Socialist Worker

Private firm to run NHS hospital

by Yuri Prasad
Issue No. 2190

Bosses of global healthcare firms were licking their lips this week as the government prepared to hand the running of an NHS hospital to a private company.

Hinchingbrooke hospital in Cambridgeshire will be the first to be taken over by a non-NHS company. This is a major escalation of health service privatisation.

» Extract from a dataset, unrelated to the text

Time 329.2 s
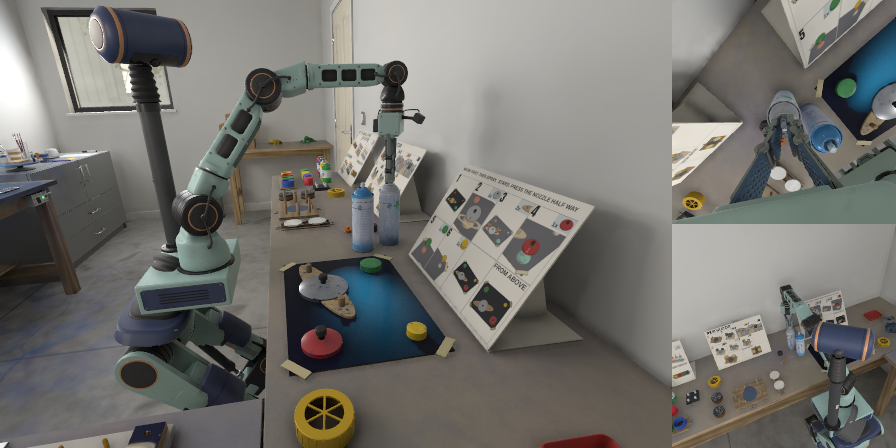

Campaigners’ anger grew as it became clear that the chair of one company in the bidding is bankrolling a Tory MP.

Care UK is one of five firms hoping to run the hospital. Conservative shadow health minister Andrew Lansley pocketed £21,000 after Care UK chairman, John Nash, decided to fund his personal office.

Campaigners accuse firms bidding to run Hinchingbrooke of wanting to “make a quick buck”. They say workers and patients will suffer as a result.

Martin Booth, head of Cambridge health Unison, told Socialist Worker, “Handing a whole NHS hospital to the private sector has never been done before. It is an extremely serious attack on the principles behind our public health system.

“If the profiteers get their hands on Hinchingbrooke, which they are set to do by September of this year, no other hospital will be safe.

“This is going to be a test case that could determine the future of the health service.

Slash

“What will these firms do to cut the budget deficit? They’ll slash jobs and services.”

Martin says anger at the privatisation plan is spreading.

“We’ve done stalls in Cambridge and been inundated with support,” he says. “People were queuing to sign petitions and grab leaflets.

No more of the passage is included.